Pilih bahan makanan dulu di sini.
Kami pun berkeliling kolam dan akuarium, juga ngecekin box container, melihat satu per satu hewan laut maupun darat yang ada di sana. Ada ikan, kepiting, lobster, kerang-kerangan, dll.
Pandangan saya tertuju pada Alaska King Crab yang harganya Rp420 ribu per 100 gram. Nah, itu raja kepiting aja gedenya segede babon #hallah 😛 , berapa tuh harganya yaaa. Yang pasti, kaum mendang-mending kayak kami ini melipir duluuuu xixixi.

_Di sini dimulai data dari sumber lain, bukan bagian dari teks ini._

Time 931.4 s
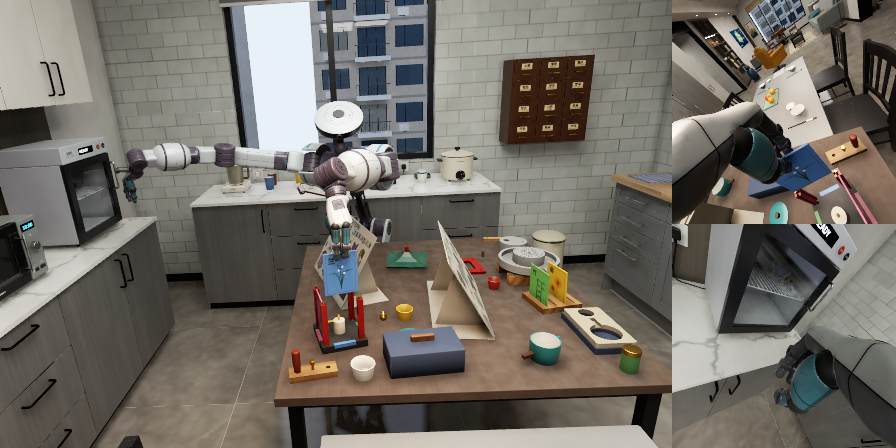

Nanti kalau ada rezeki mau makan ini Ya Allah 😀 .
Setelah menimbang-nimbang akhirnya pilihan kami jatuh pada ikan senangin. FYI, kalau kata Tante AI (tetangganya Mbah Google), ikan senangin ini sebenarnya nggak hanya hidup di laut, tetapi juga ada yang hidup di air payau. Ikan senangin ini sering disebut sebagai “ikan bandeng laut” karena rasanya sangat enak, dagingnya banyak, tetapi durinya lebih sedikit.
Ceritanya, ikan senangin ini berasal dari perairan Indo-pasifik. Ikan-ikan ini kemudian menjelajahi bumi, mulai dari Teluk Persia hingga ke Jepang Selatan dan Australia. Kalau di Indonesia, ikan senangin ini banyak di temukan di Laut Jawa, Kalimantan. Sumatera Selatan dan Sumatera Timur. Ikan ini biasanya hidup di sungai besar dan muara pantai.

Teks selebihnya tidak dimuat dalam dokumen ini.